Of course they could have. But it’s just not in the nature of those who value government to risk wrecking it again and injuring even more people. Our side could have told Paul Ryan that unless he included an extension of unemployment benefits, there would be no deal. And, given the dynamics involved, Ryan would have, eventually, had to take it. Why? Because there is no way in hell that Republicans, basking in the media-aided glow of the failure of the ObamaCare roll out, want to shift journalists’ attention away from all the “I got screwed” ObamaCare news stories to “Republicans did it again” stories about the harmful effects of yet another closure of government.

Thus there is one important reason why Republicans would have given up more than they did in this deal and why they would not have shut down the government again: They believe with all their hearts that keeping the focus on ObamaCare is their path to power. They believe, as Jim DeMint famously said before the Affordable Care Act was even passed, that “this health care issue is D-Day for freedom in America,” and,

If we’re able to stop Obama on this it will be his Waterloo. It will break him.

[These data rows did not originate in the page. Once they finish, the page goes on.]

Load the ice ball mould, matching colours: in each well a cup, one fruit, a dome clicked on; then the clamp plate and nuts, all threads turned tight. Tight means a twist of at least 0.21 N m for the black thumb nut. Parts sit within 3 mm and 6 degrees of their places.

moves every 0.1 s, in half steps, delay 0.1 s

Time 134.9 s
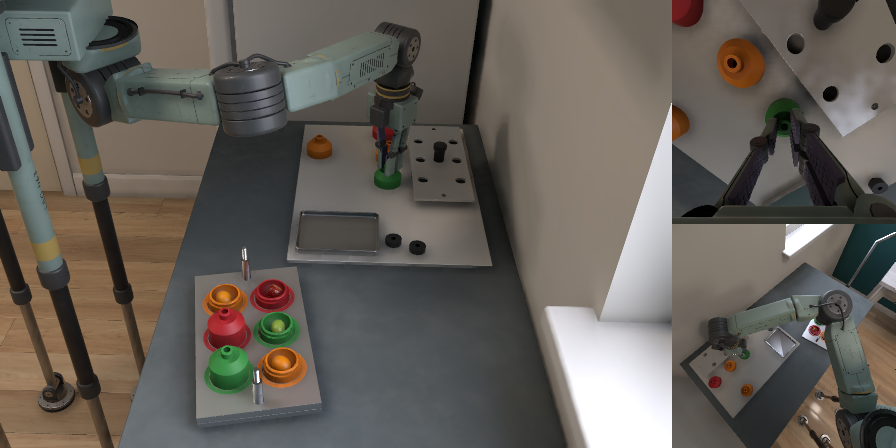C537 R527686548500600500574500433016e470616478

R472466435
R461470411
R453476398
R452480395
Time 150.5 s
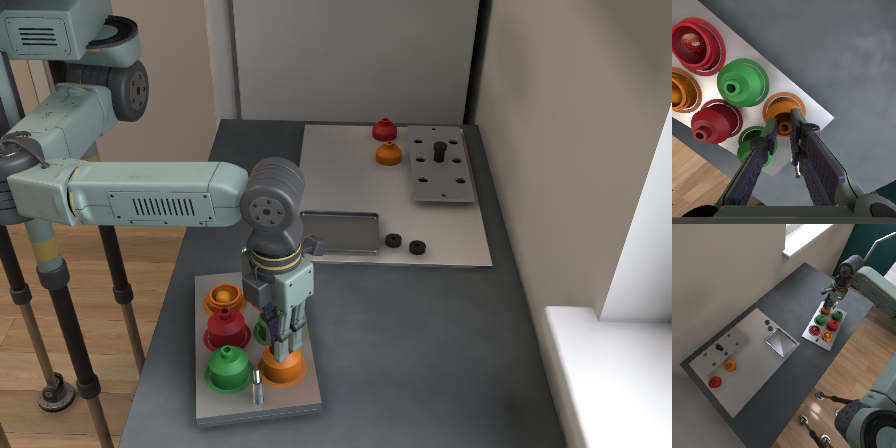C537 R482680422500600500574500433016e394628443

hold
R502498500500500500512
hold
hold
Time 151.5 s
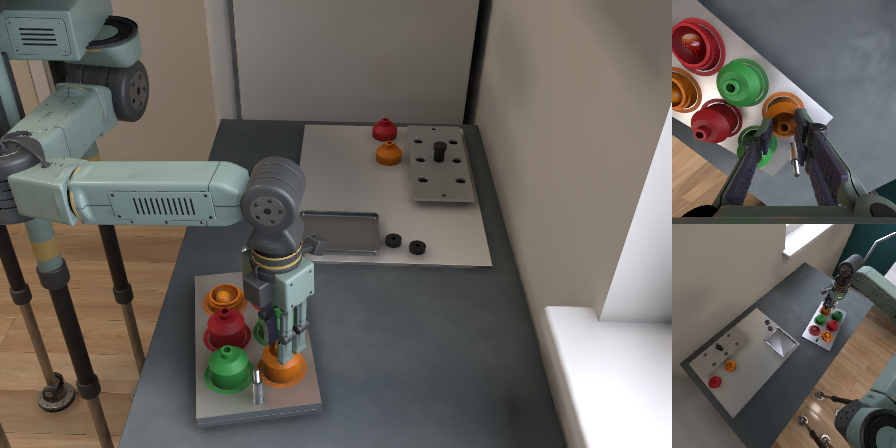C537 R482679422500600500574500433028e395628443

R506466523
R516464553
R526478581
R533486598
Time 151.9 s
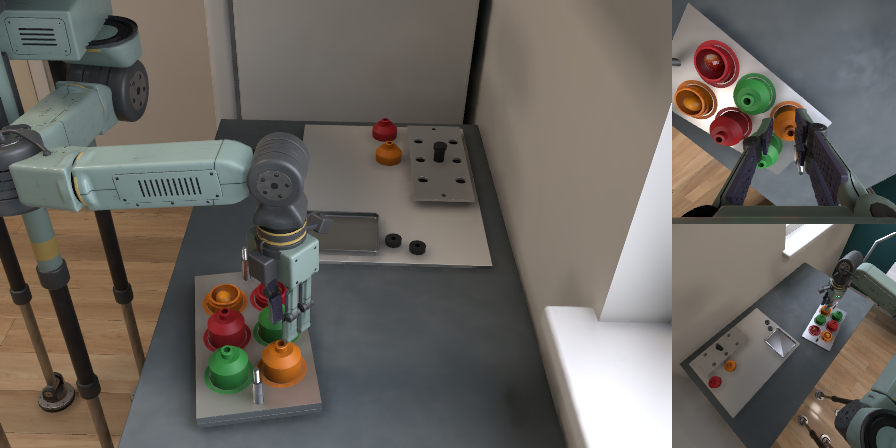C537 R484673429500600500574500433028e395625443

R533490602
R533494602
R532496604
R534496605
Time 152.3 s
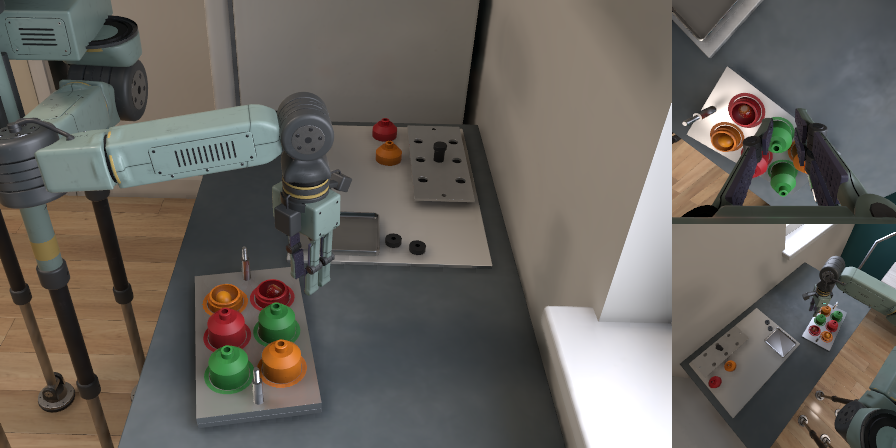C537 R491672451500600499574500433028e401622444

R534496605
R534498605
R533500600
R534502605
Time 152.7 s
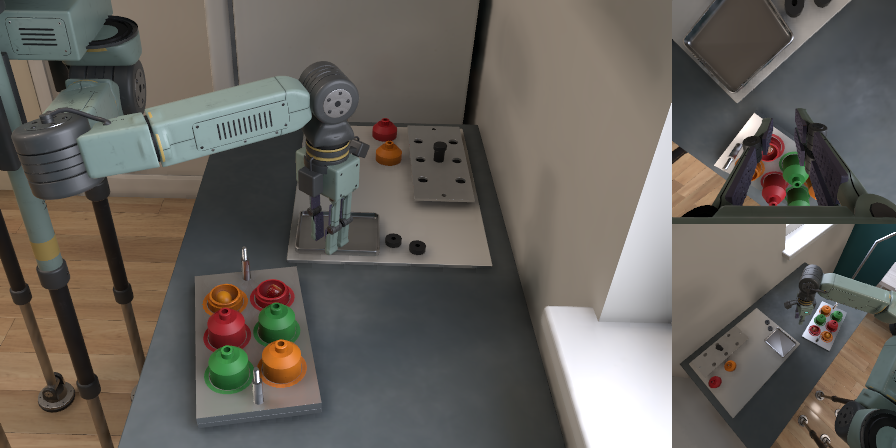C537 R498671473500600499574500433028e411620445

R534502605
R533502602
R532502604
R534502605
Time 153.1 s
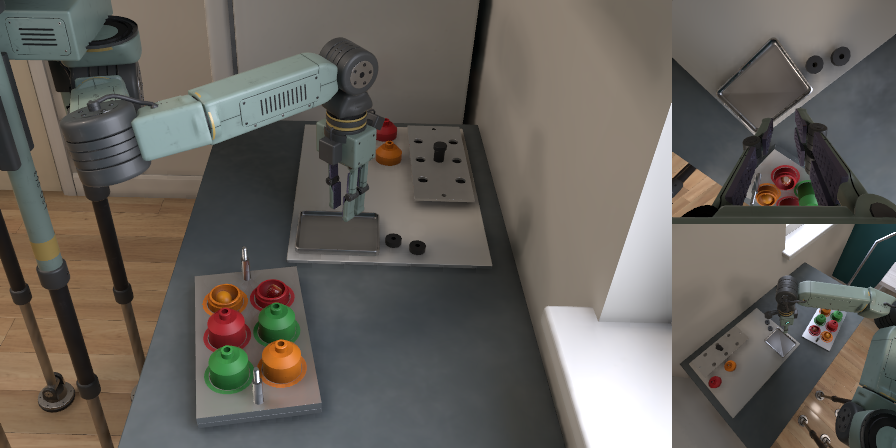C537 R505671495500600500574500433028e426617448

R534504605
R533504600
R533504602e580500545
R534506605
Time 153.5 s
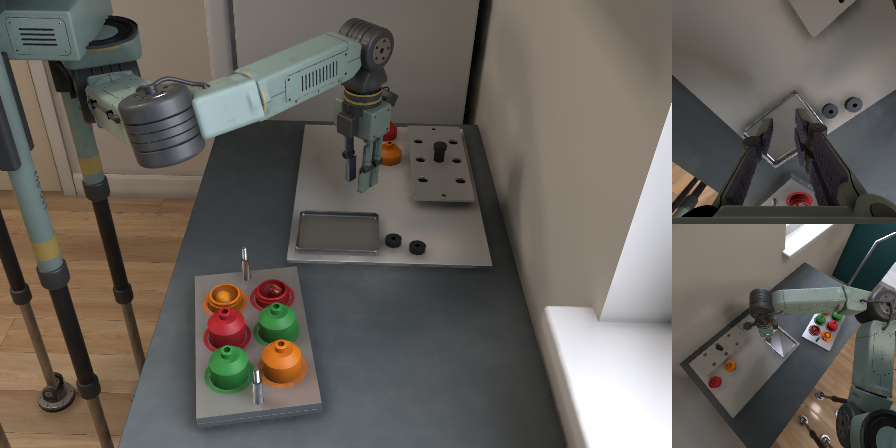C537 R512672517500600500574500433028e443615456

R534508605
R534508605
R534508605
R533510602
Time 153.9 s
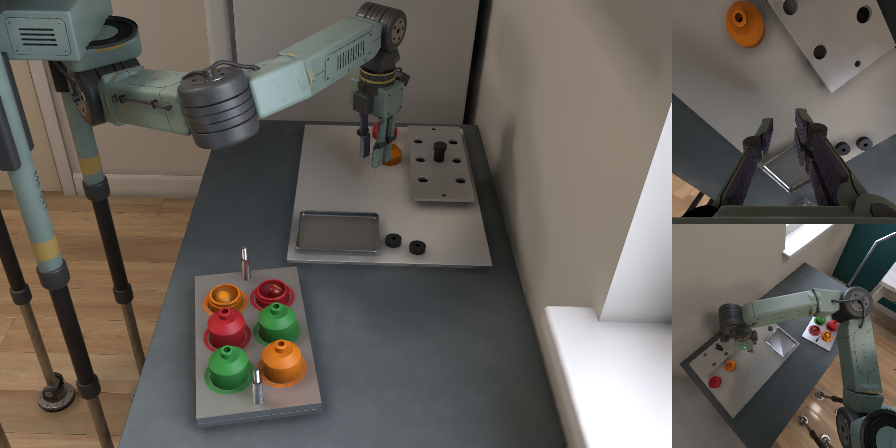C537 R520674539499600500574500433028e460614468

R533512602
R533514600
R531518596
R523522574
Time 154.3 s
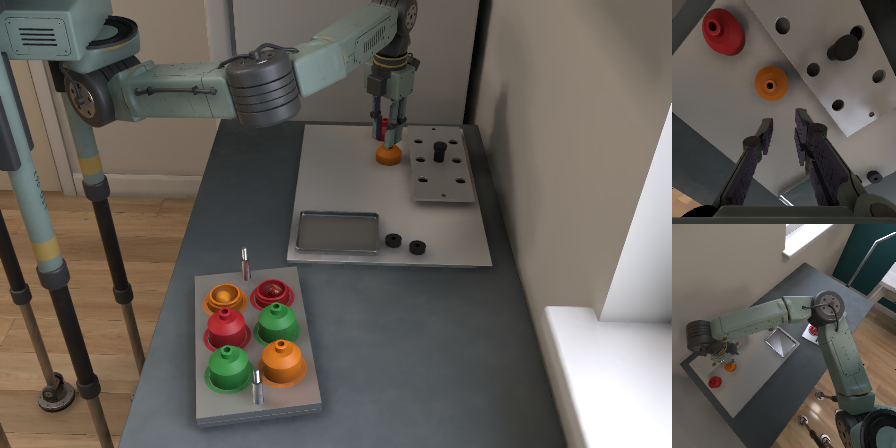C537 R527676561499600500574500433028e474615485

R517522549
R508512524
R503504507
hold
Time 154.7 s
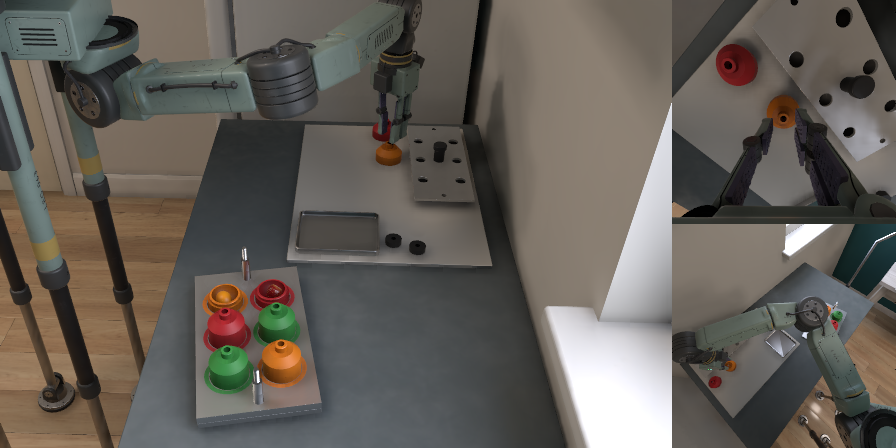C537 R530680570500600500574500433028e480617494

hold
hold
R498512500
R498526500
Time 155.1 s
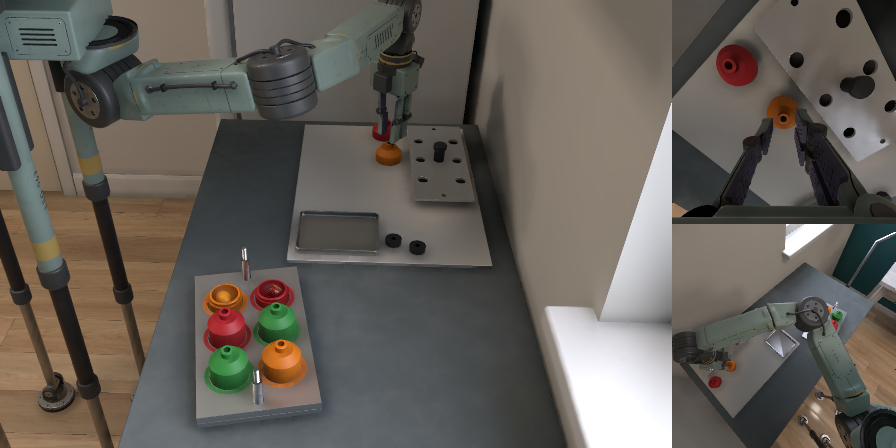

And, you see, breaking Obama, breaking his black and Democratic back, is what this is mostly about, what it has always been mostly about. They despise this man. They hate what they deliberately misapprehend as his radical politics. They’ve never wanted him to succeed, domestically or diplomatically. If Obama wants a health reform law inspired by Republicans, they want to break him and call him a socialist. If Obama wants a jobs bill, they demand a deficit-reduction bill. If Obama suggests war, they want peace.If Obama wants peace, they suggest war. It’s been that way from the beginning of his presidency.

Alas, this deal will pass. It will become reality. And Democrats say that they will try to pursue extending long-term jobless benefits via separate legislation. Good for them. But it is hard to see how that will happen, now that the pressure is off, now that Republicans don’t have to worry about the backlash of a government shut down, now that they can go, full pelt, into an all-out assault on ObamaCare in their quest to break the law’s champion.

Meanwhile, the Super Bowl of politics continues to be played on the right side of the field. Meanwhile, the peopleless principles of the Republican Party—no new revenues and slashing government—continue to dominate the game.

Meanwhile, many of the victims of the Great Bush Recession are on their own.